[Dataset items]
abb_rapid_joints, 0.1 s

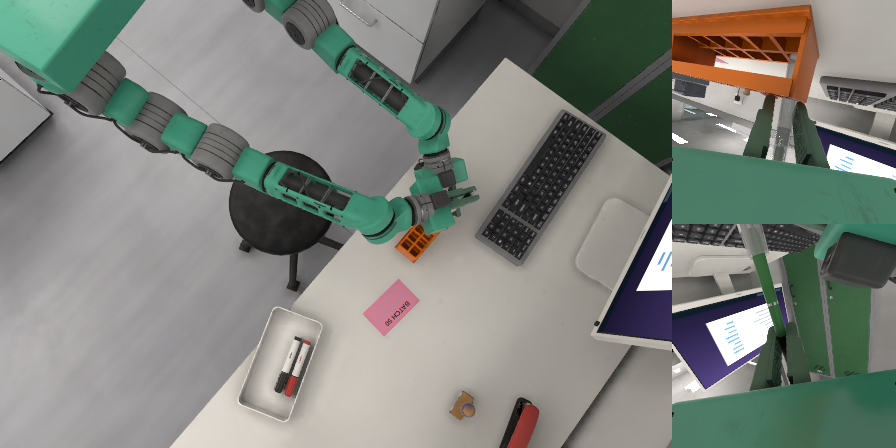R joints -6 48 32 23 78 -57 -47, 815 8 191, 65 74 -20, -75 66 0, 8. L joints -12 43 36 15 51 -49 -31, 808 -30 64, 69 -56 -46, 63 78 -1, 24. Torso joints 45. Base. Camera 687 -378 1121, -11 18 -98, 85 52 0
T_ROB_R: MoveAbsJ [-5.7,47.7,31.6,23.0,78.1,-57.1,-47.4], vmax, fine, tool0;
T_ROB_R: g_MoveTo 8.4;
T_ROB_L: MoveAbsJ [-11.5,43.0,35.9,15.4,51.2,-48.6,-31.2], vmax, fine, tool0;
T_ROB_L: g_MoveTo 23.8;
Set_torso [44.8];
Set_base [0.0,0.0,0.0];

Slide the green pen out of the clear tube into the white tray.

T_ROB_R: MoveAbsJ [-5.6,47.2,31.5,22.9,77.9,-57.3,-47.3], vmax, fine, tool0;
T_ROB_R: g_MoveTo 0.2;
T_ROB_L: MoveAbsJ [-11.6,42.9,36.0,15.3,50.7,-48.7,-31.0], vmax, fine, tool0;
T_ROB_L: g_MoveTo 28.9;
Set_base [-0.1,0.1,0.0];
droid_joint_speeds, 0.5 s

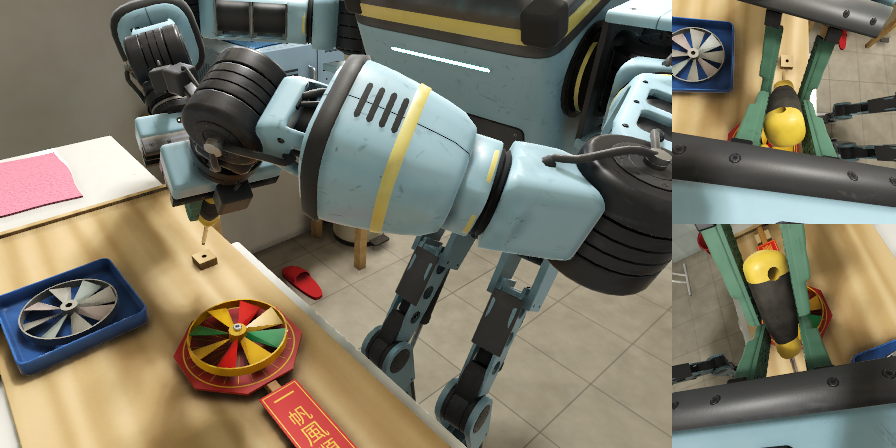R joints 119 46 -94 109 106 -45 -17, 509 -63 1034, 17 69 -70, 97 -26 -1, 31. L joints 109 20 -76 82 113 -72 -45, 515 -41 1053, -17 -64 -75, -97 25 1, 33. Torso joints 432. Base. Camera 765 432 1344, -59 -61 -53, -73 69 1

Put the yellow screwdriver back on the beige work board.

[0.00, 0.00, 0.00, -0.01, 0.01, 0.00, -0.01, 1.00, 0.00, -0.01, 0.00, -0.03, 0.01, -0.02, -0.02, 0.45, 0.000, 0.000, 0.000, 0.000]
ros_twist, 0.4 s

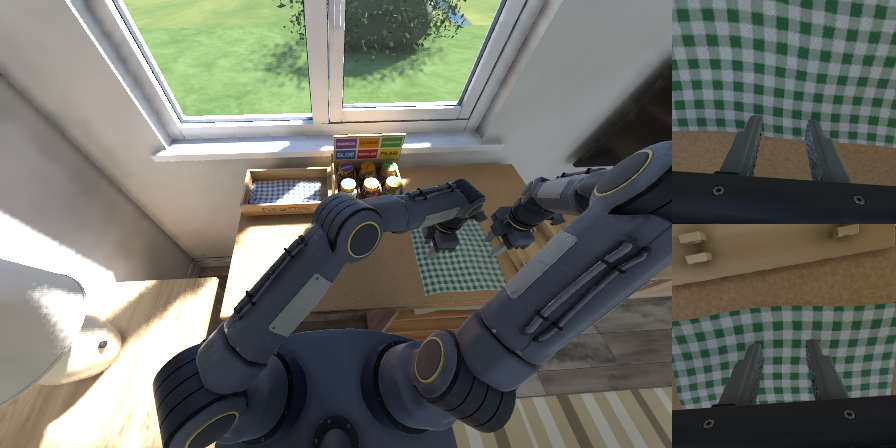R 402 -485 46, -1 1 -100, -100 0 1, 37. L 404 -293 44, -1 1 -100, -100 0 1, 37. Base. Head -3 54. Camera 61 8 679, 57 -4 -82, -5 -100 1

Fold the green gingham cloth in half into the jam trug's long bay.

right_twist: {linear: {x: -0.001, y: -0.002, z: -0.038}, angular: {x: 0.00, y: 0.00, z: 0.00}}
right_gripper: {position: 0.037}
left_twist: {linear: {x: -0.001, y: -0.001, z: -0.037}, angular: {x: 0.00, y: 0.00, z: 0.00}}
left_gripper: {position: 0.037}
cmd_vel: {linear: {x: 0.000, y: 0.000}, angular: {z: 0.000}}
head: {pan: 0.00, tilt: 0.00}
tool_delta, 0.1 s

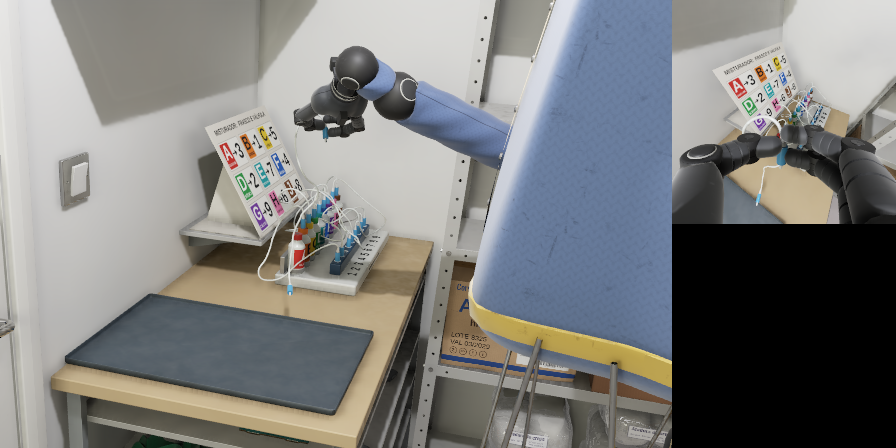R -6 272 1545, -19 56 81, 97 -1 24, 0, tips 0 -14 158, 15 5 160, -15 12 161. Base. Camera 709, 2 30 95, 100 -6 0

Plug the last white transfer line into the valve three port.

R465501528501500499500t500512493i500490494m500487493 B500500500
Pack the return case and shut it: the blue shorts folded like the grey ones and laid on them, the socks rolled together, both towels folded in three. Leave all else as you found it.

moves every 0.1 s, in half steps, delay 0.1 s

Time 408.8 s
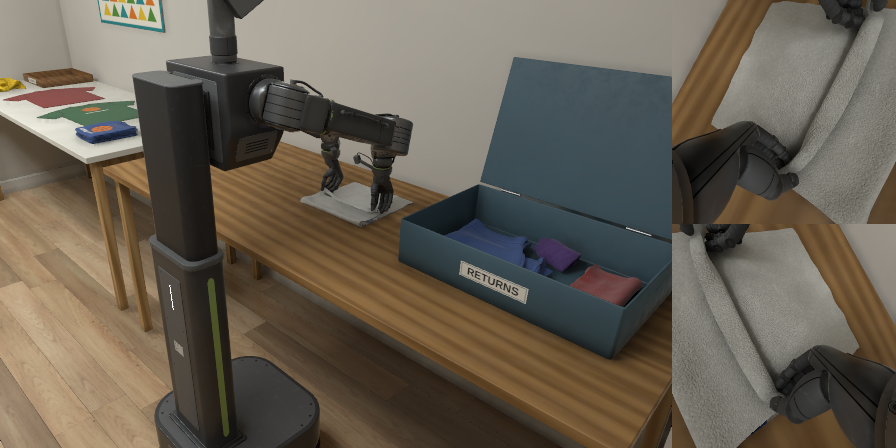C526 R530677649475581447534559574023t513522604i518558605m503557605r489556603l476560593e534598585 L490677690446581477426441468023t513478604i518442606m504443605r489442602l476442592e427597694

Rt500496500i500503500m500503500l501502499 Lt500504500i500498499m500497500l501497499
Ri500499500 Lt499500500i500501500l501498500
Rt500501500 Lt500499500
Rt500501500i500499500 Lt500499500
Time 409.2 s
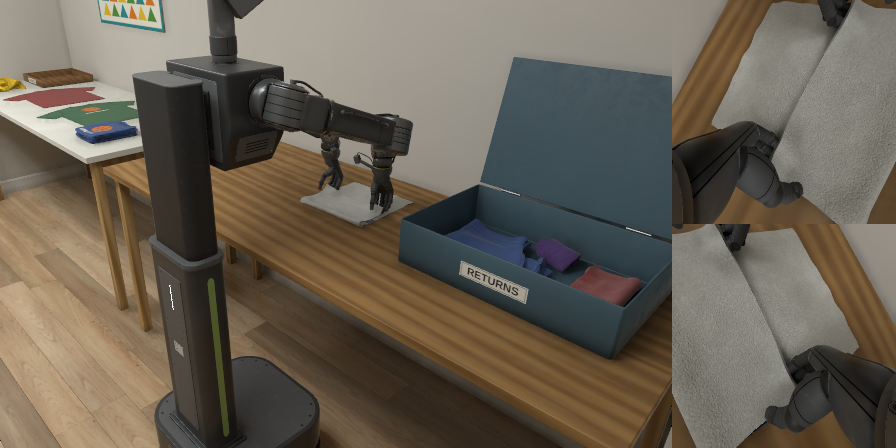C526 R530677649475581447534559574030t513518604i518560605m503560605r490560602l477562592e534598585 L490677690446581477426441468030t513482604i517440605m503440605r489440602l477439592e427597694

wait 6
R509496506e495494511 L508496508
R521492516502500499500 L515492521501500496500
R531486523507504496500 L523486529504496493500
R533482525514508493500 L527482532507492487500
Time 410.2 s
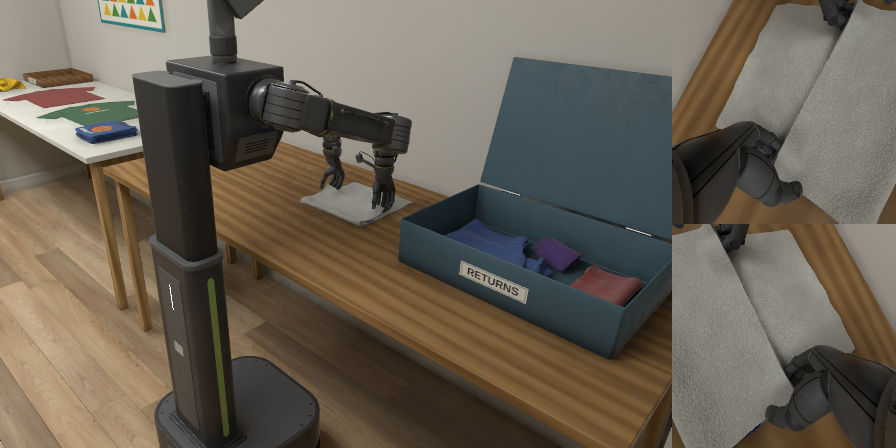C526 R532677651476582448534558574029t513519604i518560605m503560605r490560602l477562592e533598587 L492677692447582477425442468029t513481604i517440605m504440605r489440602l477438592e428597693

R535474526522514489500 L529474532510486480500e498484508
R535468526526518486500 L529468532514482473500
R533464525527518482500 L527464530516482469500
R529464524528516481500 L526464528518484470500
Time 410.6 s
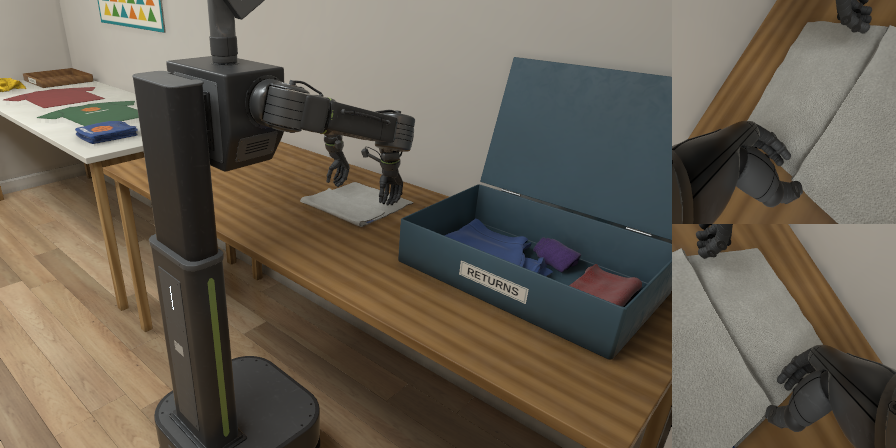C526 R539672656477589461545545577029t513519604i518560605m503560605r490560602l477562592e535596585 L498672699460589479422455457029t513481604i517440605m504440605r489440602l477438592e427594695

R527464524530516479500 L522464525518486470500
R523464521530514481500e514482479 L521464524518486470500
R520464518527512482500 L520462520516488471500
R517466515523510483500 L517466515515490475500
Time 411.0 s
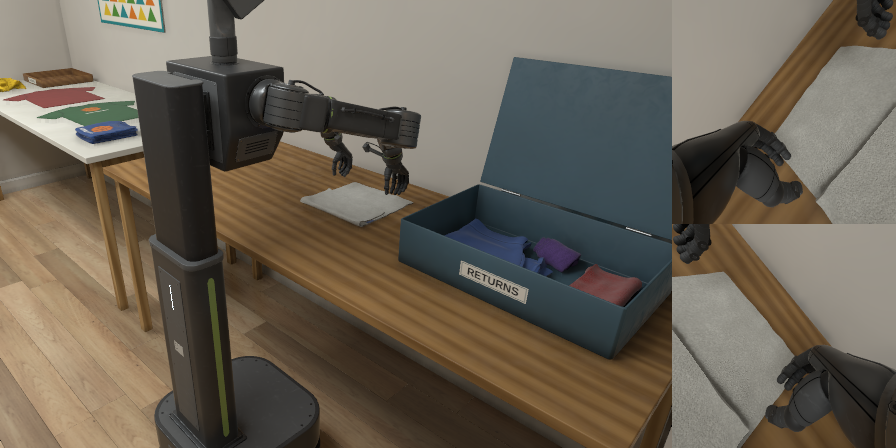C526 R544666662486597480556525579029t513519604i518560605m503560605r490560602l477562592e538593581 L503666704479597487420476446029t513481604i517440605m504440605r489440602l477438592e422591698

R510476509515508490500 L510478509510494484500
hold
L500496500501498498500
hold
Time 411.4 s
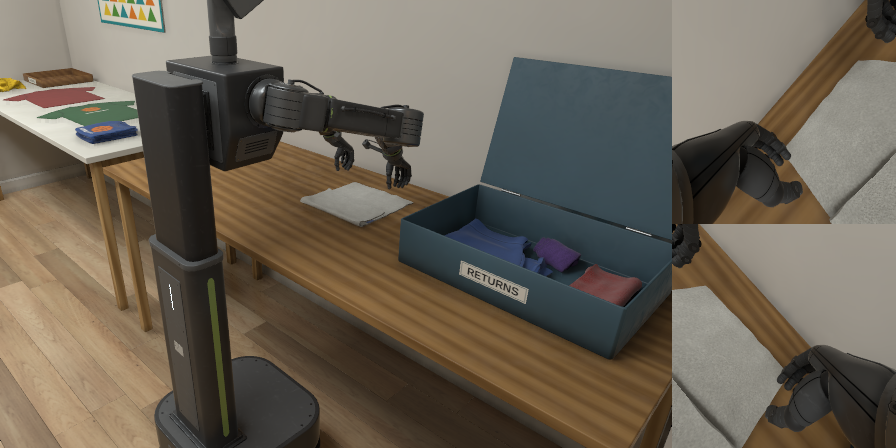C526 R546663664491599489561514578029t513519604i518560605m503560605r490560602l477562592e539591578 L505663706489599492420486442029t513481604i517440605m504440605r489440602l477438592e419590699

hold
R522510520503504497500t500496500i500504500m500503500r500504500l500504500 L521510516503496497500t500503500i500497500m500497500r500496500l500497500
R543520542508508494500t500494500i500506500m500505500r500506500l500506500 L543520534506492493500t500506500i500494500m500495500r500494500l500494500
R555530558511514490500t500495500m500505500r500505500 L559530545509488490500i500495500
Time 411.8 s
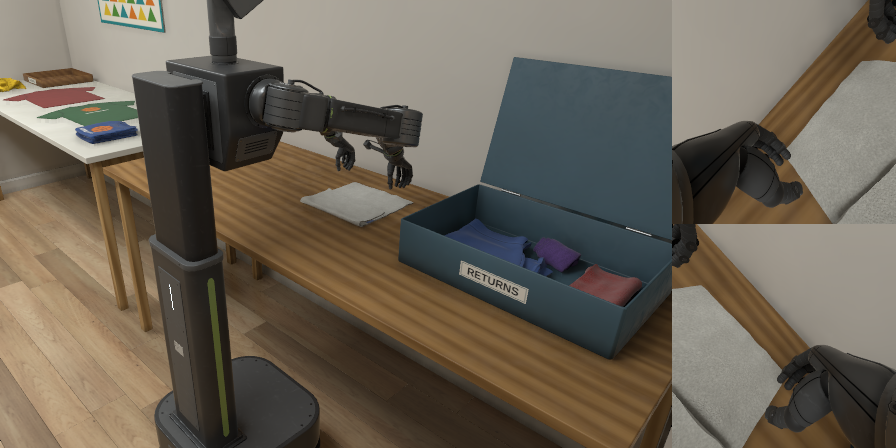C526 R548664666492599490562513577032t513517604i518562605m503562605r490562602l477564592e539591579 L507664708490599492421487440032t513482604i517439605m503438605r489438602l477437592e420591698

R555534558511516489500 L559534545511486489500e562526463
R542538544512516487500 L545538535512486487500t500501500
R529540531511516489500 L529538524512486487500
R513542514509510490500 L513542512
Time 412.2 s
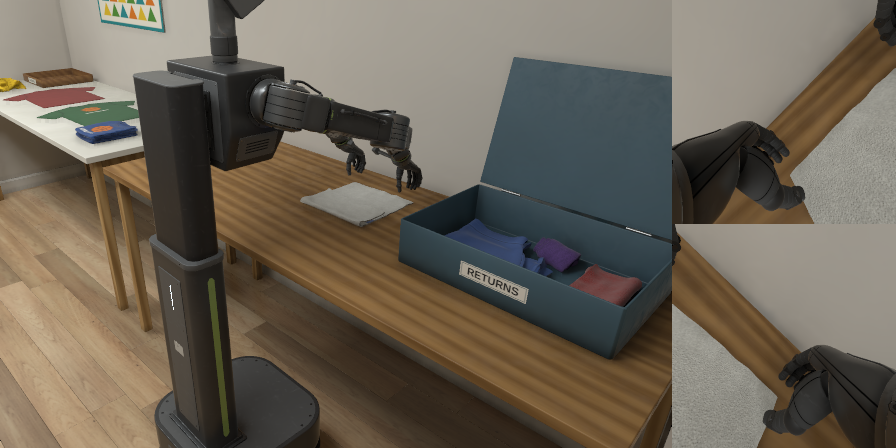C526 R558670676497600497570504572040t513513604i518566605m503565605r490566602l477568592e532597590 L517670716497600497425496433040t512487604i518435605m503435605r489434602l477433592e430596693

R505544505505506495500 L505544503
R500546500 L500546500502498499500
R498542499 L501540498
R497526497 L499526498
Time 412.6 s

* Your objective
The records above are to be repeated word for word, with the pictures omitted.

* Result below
abb_rapid_joints, 0.1 s

R joints -6 48 32 23 78 -57 -47, 815 8 191, 65 74 -20, -75 66 0, 8. L joints -12 43 36 15 51 -49 -31, 808 -30 64, 69 -56 -46, 63 78 -1, 24. Torso joints 45. Base. Camera 687 -378 1121, -11 18 -98, 85 52 0
T_ROB_R: MoveAbsJ [-5.7,47.7,31.6,23.0,78.1,-57.1,-47.4], vmax, fine, tool0;
T_ROB_R: g_MoveTo 8.4;
T_ROB_L: MoveAbsJ [-11.5,43.0,35.9,15.4,51.2,-48.6,-31.2], vmax, fine, tool0;
T_ROB_L: g_MoveTo 23.8;
Set_torso [44.8];
Set_base [0.0,0.0,0.0];

Slide the green pen out of the clear tube into the white tray.

T_ROB_R: MoveAbsJ [-5.6,47.2,31.5,22.9,77.9,-57.3,-47.3], vmax, fine, tool0;
T_ROB_R: g_MoveTo 0.2;
T_ROB_L: MoveAbsJ [-11.6,42.9,36.0,15.3,50.7,-48.7,-31.0], vmax, fine, tool0;
T_ROB_L: g_MoveTo 28.9;
Set_base [-0.1,0.1,0.0];
droid_joint_speeds, 0.5 s

R joints 119 46 -94 109 106 -45 -17, 509 -63 1034, 17 69 -70, 97 -26 -1, 31. L joints 109 20 -76 82 113 -72 -45, 515 -41 1053, -17 -64 -75, -97 25 1, 33. Torso joints 432. Base. Camera 765 432 1344, -59 -61 -53, -73 69 1

Put the yellow screwdriver back on the beige work board.

[0.00, 0.00, 0.00, -0.01, 0.01, 0.00, -0.01, 1.00, 0.00, -0.01, 0.00, -0.03, 0.01, -0.02, -0.02, 0.45, 0.000, 0.000, 0.000, 0.000]
ros_twist, 0.4 s

R 402 -485 46, -1 1 -100, -100 0 1, 37. L 404 -293 44, -1 1 -100, -100 0 1, 37. Base. Head -3 54. Camera 61 8 679, 57 -4 -82, -5 -100 1

Fold the green gingham cloth in half into the jam trug's long bay.

right_twist: {linear: {x: -0.001, y: -0.002, z: -0.038}, angular: {x: 0.00, y: 0.00, z: 0.00}}
right_gripper: {position: 0.037}
left_twist: {linear: {x: -0.001, y: -0.001, z: -0.037}, angular: {x: 0.00, y: 0.00, z: 0.00}}
left_gripper: {position: 0.037}
cmd_vel: {linear: {x: 0.000, y: 0.000}, angular: {z: 0.000}}
head: {pan: 0.00, tilt: 0.00}
tool_delta, 0.1 s

R -6 272 1545, -19 56 81, 97 -1 24, 0, tips 0 -14 158, 15 5 160, -15 12 161. Base. Camera 709, 2 30 95, 100 -6 0

Plug the last white transfer line into the valve three port.

R465501528501500499500t500512493i500490494m500487493 B500500500
Pack the return case and shut it: the blue shorts folded like the grey ones and laid on them, the socks rolled together, both towels folded in three. Leave all else as you found it.

moves every 0.1 s, in half steps, delay 0.1 s

Time 408.8 s
C526 R530677649475581447534559574023t513522604i518558605m503557605r489556603l476560593e534598585 L490677690446581477426441468023t513478604i518442606m504443605r489442602l476442592e427597694

Rt500496500i500503500m500503500l501502499 Lt500504500i500498499m500497500l501497499
Ri500499500 Lt499500500i500501500l501498500
Rt500501500 Lt500499500
Rt500501500i500499500 Lt500499500
Time 409.2 s
C526 R530677649475581447534559574030t513518604i518560605m503560605r490560602l477562592e534598585 L490677690446581477426441468030t513482604i517440605m503440605r489440602l477439592e427597694

wait 6
R509496506e495494511 L508496508
R521492516502500499500 L515492521501500496500
R531486523507504496500 L523486529504496493500
R533482525514508493500 L527482532507492487500
Time 410.2 s
C526 R532677651476582448534558574029t513519604i518560605m503560605r490560602l477562592e533598587 L492677692447582477425442468029t513481604i517440605m504440605r489440602l477438592e428597693

R535474526522514489500 L529474532510486480500e498484508
R535468526526518486500 L529468532514482473500
R533464525527518482500 L527464530516482469500
R529464524528516481500 L526464528518484470500
Time 410.6 s
C526 R539672656477589461545545577029t513519604i518560605m503560605r490560602l477562592e535596585 L498672699460589479422455457029t513481604i517440605m504440605r489440602l477438592e427594695

R527464524530516479500 L522464525518486470500
R523464521530514481500e514482479 L521464524518486470500
R520464518527512482500 L520462520516488471500
R517466515523510483500 L517466515515490475500
Time 411.0 s
C526 R544666662486597480556525579029t513519604i518560605m503560605r490560602l477562592e538593581 L503666704479597487420476446029t513481604i517440605m504440605r489440602l477438592e422591698

R510476509515508490500 L510478509510494484500
hold
L500496500501498498500
hold
Time 411.4 s
C526 R546663664491599489561514578029t513519604i518560605m503560605r490560602l477562592e539591578 L505663706489599492420486442029t513481604i517440605m504440605r489440602l477438592e419590699

hold
R522510520503504497500t500496500i500504500m500503500r500504500l500504500 L521510516503496497500t500503500i500497500m500497500r500496500l500497500
R543520542508508494500t500494500i500506500m500505500r500506500l500506500 L543520534506492493500t500506500i500494500m500495500r500494500l500494500
R555530558511514490500t500495500m500505500r500505500 L559530545509488490500i500495500
Time 411.8 s
C526 R548664666492599490562513577032t513517604i518562605m503562605r490562602l477564592e539591579 L507664708490599492421487440032t513482604i517439605m503438605r489438602l477437592e420591698

R555534558511516489500 L559534545511486489500e562526463
R542538544512516487500 L545538535512486487500t500501500
R529540531511516489500 L529538524512486487500
R513542514509510490500 L513542512
Time 412.2 s
C526 R558670676497600497570504572040t513513604i518566605m503565605r490566602l477568592e532597590 L517670716497600497425496433040t512487604i518435605m503435605r489434602l477433592e430596693

R505544505505506495500 L505544503
R500546500 L500546500502498499500
R498542499 L501540498
R497526497 L499526498
Time 412.6 s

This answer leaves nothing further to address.